Dulu sebelum Aziza memakai ABD dan Implan, dia mudah merebut apa saja yang dipegang kakak-kakaknya, mudah marah dan menangis. Ternyata saya baca banyak anak lain yang mengalami hal sama.

Bisa dimaklumi karena saat itu Aziza atau mungkin anak yang terlahir tuli belum mengerti instruksi bergantian. Di satu sisi keinginannya untuk mendapatkan apa atau melakukan apa tidak diketahui orang lain karena belum bisa menyampaikan. Situasi yang melelahkan itu yang membuat anak jadi mudah emosi. Karena itu, saat awal mendengar, perlu diajarkan konsep bergiliran melakukan sesuatu dan ajarkan meminta.

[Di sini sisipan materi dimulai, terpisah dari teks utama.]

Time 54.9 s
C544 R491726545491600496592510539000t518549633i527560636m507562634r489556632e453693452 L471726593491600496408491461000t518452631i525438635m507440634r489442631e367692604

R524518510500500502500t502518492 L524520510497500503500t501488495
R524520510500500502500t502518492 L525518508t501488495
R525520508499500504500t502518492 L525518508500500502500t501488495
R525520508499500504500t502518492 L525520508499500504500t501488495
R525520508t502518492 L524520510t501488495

Awalnya kami mengajarkan kata ‘mau’ sambil tangan menengadah kalau Aziza menginginkan sesuatu. Butuh beberapa waktu hingga akhirnya dia paham ada aturan itu. Hingga akhirnya dia tak lagi merebut dan kalau meminta apapun harus mengucap ‘mau’ dan tangan menengadah. 😊

Mengulang Kata dan Memberi Penekanan

Orang tua atau pengasuh di rumah jangan pernah lelah mengulang-ulang kosakata agar nempel di kepala anak. Kami juga terus mengulang namanya hingga ribuan kali saat mengenalkan namanya. Hehe ‘ini Aziza’, ‘ini mami’,  ‘Mami bobok sama Aziza’, ‘Sini Aziza main bola sama mami’, ‘Aziza makan es krim’, ‘Aziza mau mandi sama boneka’.

Kami terus dan terus mengulang nama Aziza dalam keseharian hingga dia makin lama mengenal nama. Aziza sendiri sadar bahwa namanya adalah ‘Aziza’ sekitar 6 bulan setelah alat implan diaktifkan 23 Desember 2016. Dia pun mau menyahut kalau dipanggil. “Yaa, apaaa,” jawabnya kalau dipanggil. 😊 (Sekarang dia makin cerewet justru dia yang memanggil-manggil semua orang seisi rumah berulang-ulang 😬).

Untuk mengenalkan kosakata, gunakan juga metode acoustic highlighting yang maksudnya bicara dengan menekankan pada kosakata tertentu.

Contohnya saat mengajarkan aktifitas ‘potong’ dengan bermain potong-potongan. Kita bisa terus mengulang katanya dalam kalimat: “Yuk kita potong sayur”, “Ini wortel dan sayuran mau dipotong”, “potongnya pakai pisau”, “Aziza potong sayurnya ya”, “Potong, potong”.

Mengenalkan kata ‘potong’.. 😊

Pada beberapa bulan pertama, perubahan itu memang tidak terlihat secara nyata atau tidak kentara. Ada anak yang terlihat diam saja ada anak yang berusaha mengikuti dengan suara sebisanya yang tak jelas.

Untuk Aziza, bersuara vokal saja nggak semua bisa keluar langsung. Semua bertahap. Saat ini , setelah memakai implan 1 tahun lebih 1 bulan, ada beberapa huruf konsonan yanh belum keluar misalnya ‘c’ , ‘r’ , ‘t’, ‘x’, ‘z’. Yang lain sudah keluar meski ada yang sudah konsisten dan ada yang belum konsisten.

Ada pula anak yang memakai ABD atau implan koklea yang bisa mengikuti cepat. Lagi-lagi tidak perlu berkecil hati. Kalau belum terlihat, percayalah sebenarnya anak masih dalam tahap menyerap suara. Evaluasi juga banyak faktor terkaitnya. Kami pun juga bertanya-tanya dan berharap-harap mendengar suara Aziza saat dia masih banyak diam.

Termyata bulan-bulan pertama memang masa belajar mendengar, menyerap kata, melatih mulut agar bisa bersuara sinkron dengan yang didengar. Akhirnya satu demi satu bunyi huruf atau kata keluar. 😍

Sama halnya bayi tanpa gangguan pendengaran yang baru lahir, mereka sudah langsung dengar suara-suara ibu bapaknya ngajak bicara. Tapi tidak langsung menyahut bukan? 😊 Butuh waktu hingga akhirnya anak bisa babbling dan mengucap kata. Jadi kuncinya adalah tetap sabar dan terus semangat berlatih.